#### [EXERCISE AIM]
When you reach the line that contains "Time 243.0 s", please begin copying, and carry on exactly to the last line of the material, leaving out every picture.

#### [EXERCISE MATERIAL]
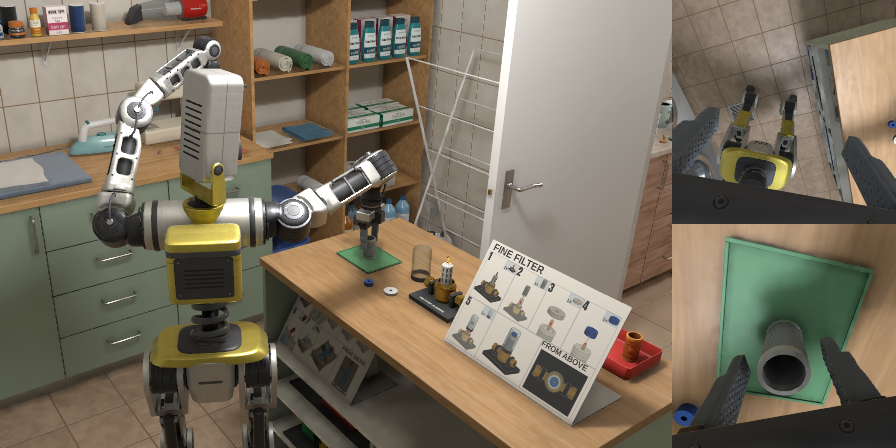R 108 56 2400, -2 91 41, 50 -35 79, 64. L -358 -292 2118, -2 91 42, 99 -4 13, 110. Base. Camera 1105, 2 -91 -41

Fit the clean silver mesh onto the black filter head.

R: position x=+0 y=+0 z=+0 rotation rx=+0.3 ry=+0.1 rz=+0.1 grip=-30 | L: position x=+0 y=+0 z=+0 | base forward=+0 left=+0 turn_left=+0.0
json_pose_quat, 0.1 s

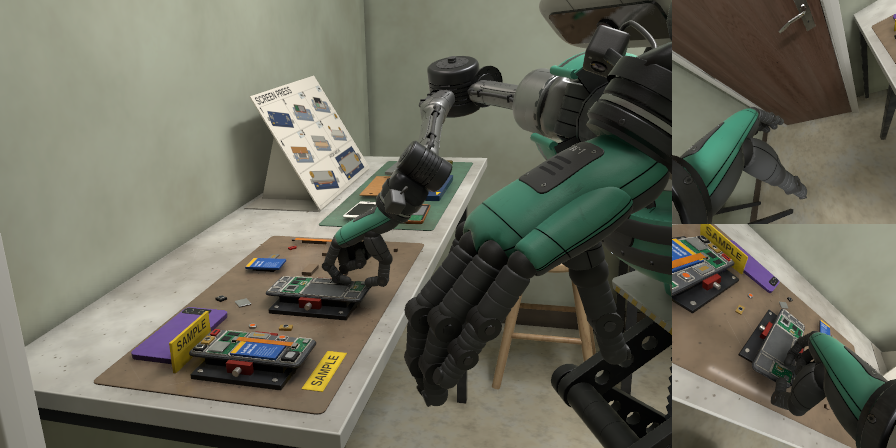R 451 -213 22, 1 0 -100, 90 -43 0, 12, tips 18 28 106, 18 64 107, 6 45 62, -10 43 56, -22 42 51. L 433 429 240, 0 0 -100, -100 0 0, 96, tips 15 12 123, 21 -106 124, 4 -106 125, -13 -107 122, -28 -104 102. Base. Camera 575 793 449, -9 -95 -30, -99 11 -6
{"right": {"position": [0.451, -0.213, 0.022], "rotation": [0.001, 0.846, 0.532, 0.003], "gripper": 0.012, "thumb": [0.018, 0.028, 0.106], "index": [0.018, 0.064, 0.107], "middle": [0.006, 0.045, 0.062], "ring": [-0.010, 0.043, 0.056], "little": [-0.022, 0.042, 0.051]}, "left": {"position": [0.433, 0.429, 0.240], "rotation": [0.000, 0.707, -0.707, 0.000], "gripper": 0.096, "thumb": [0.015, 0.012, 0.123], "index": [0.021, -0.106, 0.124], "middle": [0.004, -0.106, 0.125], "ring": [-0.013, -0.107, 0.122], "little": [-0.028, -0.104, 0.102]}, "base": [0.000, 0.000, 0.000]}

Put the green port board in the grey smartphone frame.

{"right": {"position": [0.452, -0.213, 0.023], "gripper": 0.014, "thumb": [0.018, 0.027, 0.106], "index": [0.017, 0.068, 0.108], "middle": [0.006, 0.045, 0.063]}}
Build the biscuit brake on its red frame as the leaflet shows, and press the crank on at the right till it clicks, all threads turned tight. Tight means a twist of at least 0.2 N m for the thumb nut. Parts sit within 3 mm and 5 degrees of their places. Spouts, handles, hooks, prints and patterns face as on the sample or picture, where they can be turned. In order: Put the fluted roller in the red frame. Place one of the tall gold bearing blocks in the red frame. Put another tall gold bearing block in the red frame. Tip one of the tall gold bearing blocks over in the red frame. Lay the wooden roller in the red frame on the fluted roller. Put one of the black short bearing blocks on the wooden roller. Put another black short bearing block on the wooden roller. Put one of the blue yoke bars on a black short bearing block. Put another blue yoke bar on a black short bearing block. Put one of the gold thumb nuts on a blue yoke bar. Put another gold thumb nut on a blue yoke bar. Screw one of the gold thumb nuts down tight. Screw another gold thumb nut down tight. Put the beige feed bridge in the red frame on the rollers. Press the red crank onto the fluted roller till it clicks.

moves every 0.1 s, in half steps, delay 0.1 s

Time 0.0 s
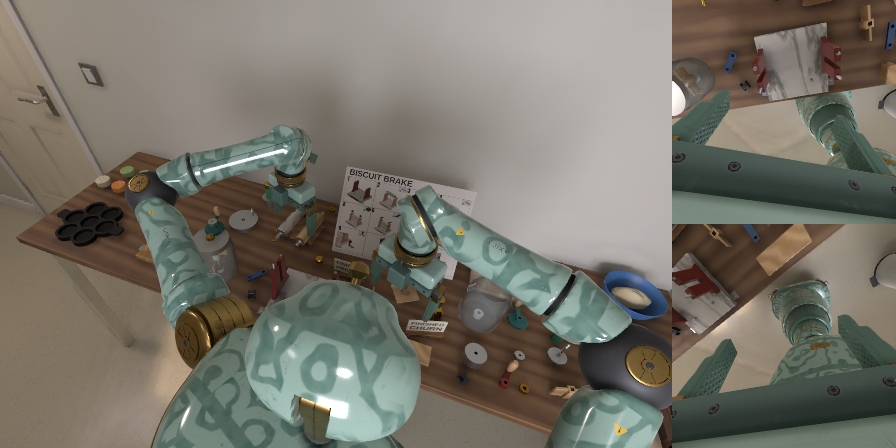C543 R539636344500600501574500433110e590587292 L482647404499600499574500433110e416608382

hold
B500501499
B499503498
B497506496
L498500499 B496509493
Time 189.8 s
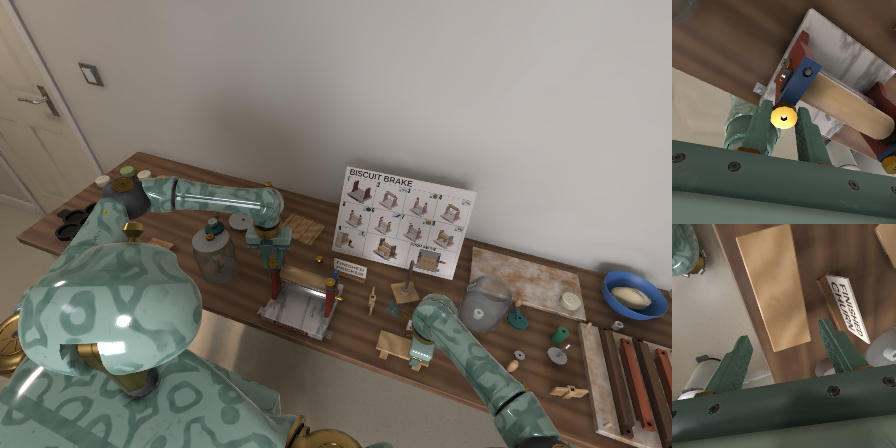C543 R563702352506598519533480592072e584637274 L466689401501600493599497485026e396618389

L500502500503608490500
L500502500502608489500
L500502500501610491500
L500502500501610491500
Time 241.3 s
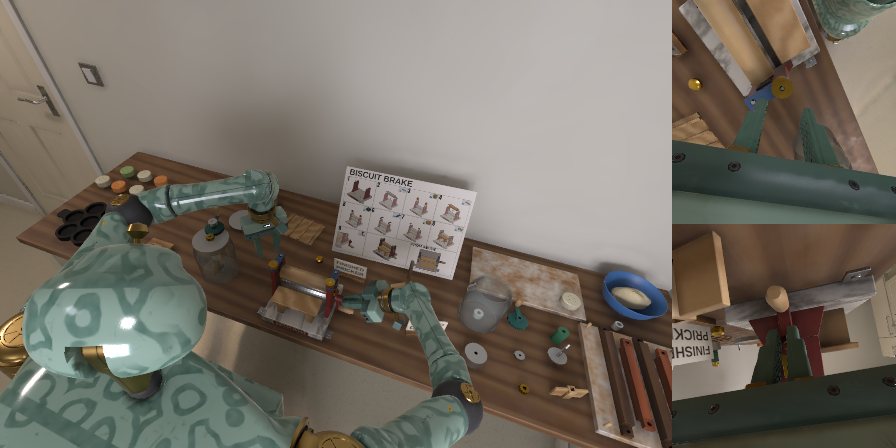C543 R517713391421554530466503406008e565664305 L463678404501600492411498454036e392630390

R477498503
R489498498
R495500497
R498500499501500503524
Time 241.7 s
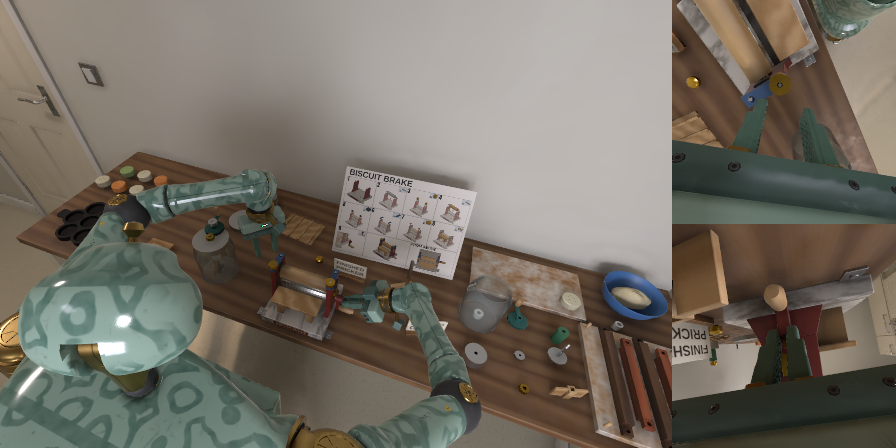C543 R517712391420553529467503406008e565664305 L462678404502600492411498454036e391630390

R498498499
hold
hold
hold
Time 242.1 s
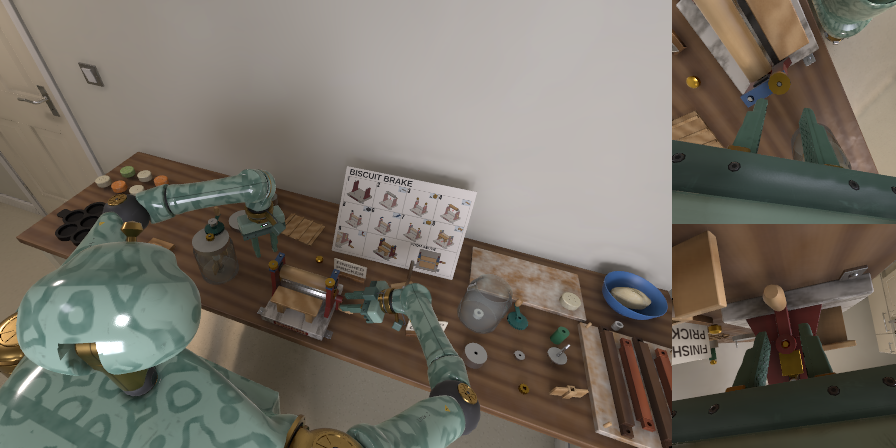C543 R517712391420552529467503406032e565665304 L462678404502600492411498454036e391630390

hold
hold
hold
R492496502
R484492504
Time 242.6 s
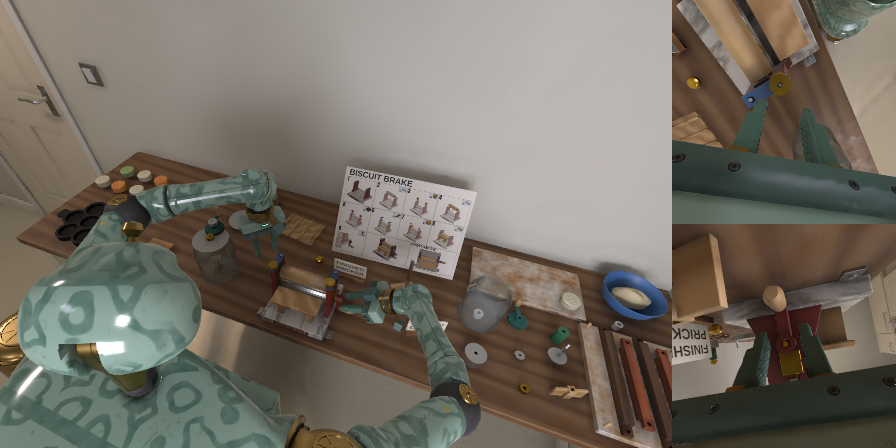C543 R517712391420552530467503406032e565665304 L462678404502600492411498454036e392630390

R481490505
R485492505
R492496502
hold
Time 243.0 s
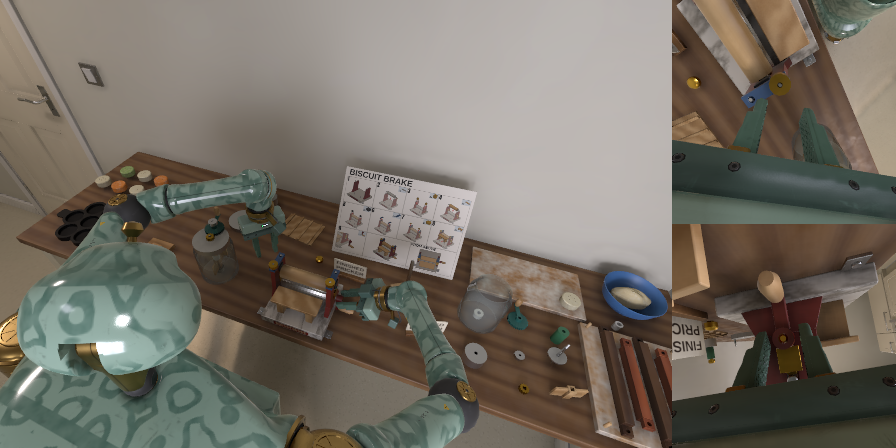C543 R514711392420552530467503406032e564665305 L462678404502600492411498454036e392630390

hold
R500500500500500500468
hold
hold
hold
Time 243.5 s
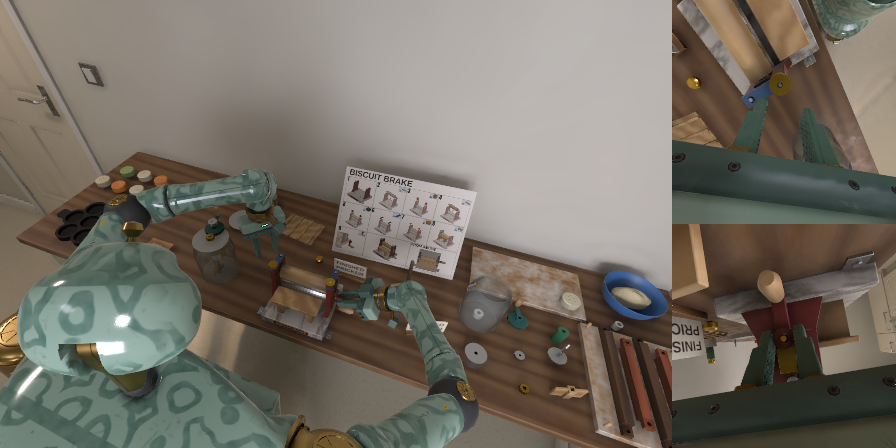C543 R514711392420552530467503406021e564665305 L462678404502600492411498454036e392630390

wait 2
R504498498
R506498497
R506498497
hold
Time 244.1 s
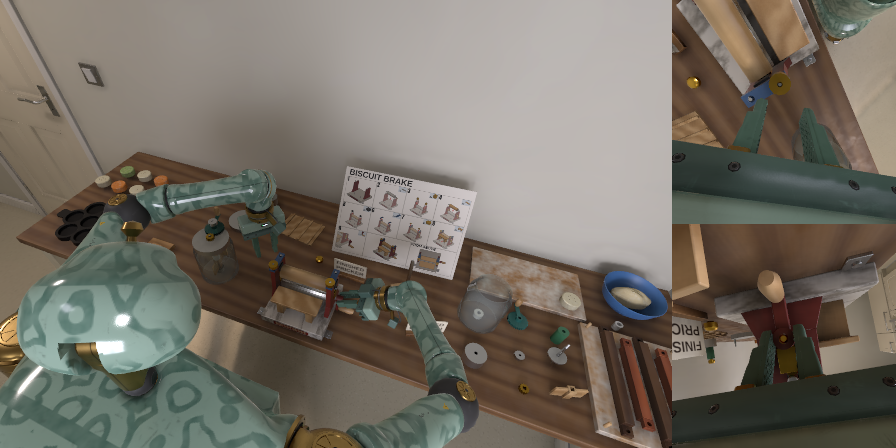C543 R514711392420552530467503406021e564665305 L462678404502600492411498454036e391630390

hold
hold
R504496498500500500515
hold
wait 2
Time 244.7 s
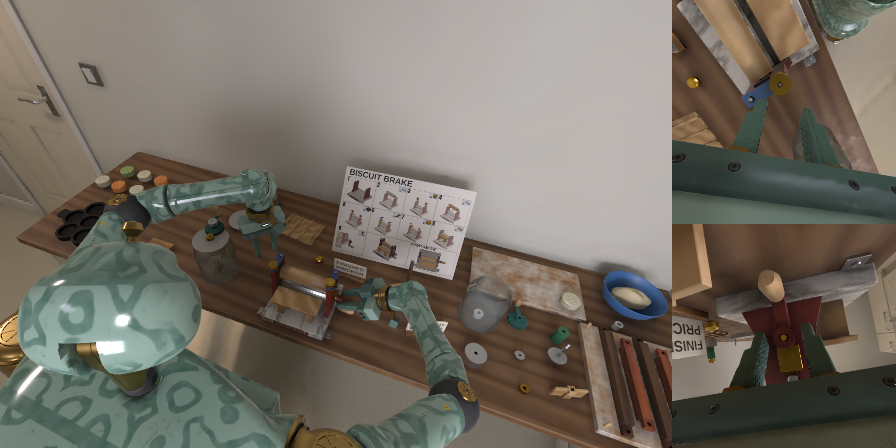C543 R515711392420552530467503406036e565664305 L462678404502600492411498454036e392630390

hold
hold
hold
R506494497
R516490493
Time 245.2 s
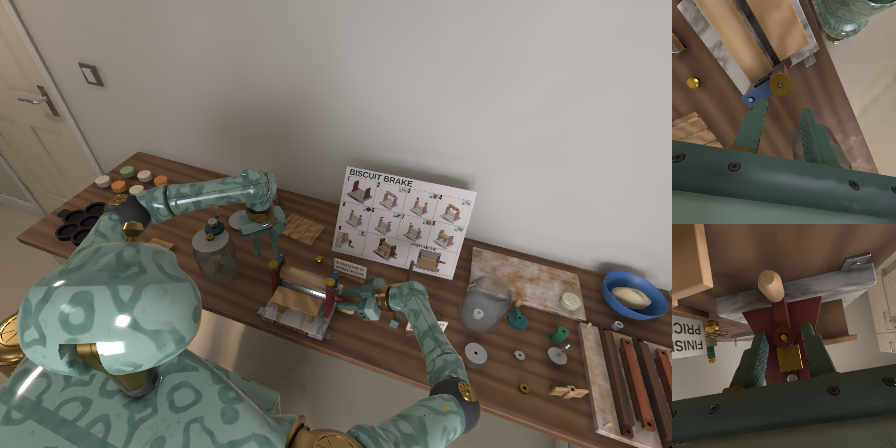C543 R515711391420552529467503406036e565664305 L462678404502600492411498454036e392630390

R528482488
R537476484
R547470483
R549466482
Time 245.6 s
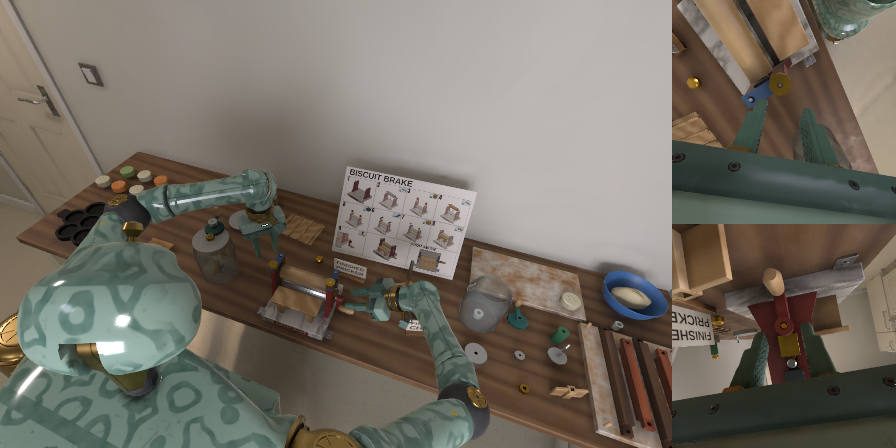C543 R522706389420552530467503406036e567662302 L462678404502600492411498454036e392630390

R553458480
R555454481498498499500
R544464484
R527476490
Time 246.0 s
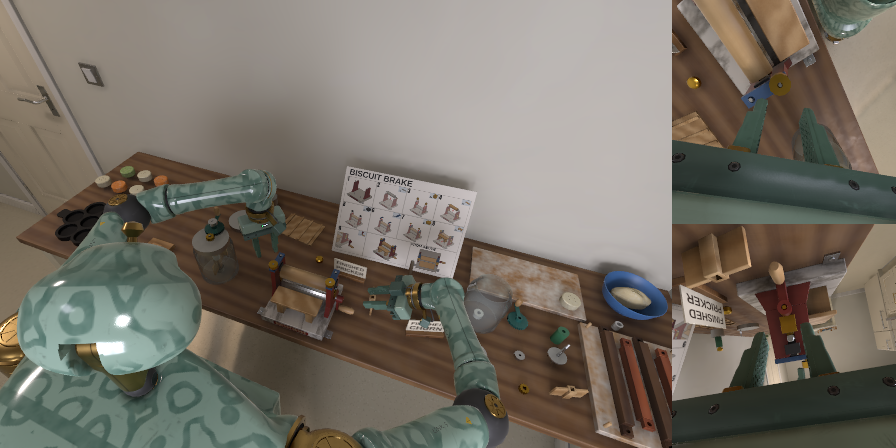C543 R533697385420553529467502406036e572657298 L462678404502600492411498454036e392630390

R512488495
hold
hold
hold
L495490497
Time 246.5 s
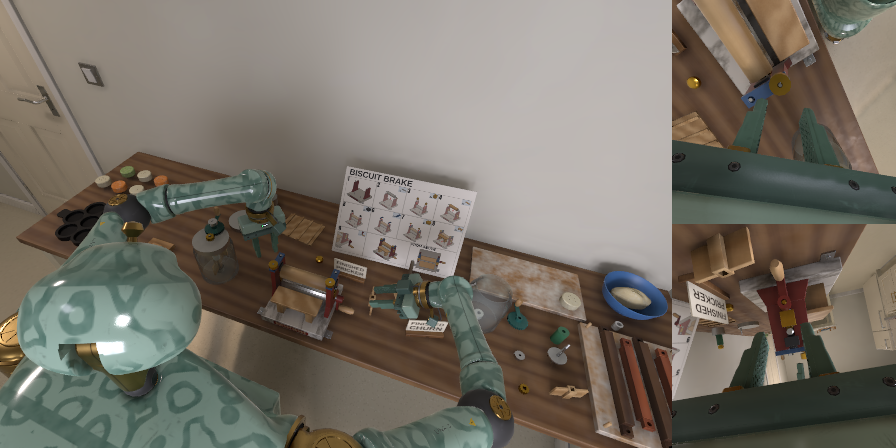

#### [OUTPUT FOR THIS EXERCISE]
Time 243.0 s
C543 R514711392420552530467503406032e564665305 L462678404502600492411498454036e392630390

hold
R500500500500500500468
hold
hold
hold
Time 243.5 s
C543 R514711392420552530467503406021e564665305 L462678404502600492411498454036e392630390

wait 2
R504498498
R506498497
R506498497
hold
Time 244.1 s
C543 R514711392420552530467503406021e564665305 L462678404502600492411498454036e391630390

hold
hold
R504496498500500500515
hold
wait 2
Time 244.7 s
C543 R515711392420552530467503406036e565664305 L462678404502600492411498454036e392630390

hold
hold
hold
R506494497
R516490493
Time 245.2 s
C543 R515711391420552529467503406036e565664305 L462678404502600492411498454036e392630390

R528482488
R537476484
R547470483
R549466482
Time 245.6 s
C543 R522706389420552530467503406036e567662302 L462678404502600492411498454036e392630390

R553458480
R555454481498498499500
R544464484
R527476490
Time 246.0 s
C543 R533697385420553529467502406036e572657298 L462678404502600492411498454036e392630390

R512488495
hold
hold
hold
L495490497
Time 246.5 s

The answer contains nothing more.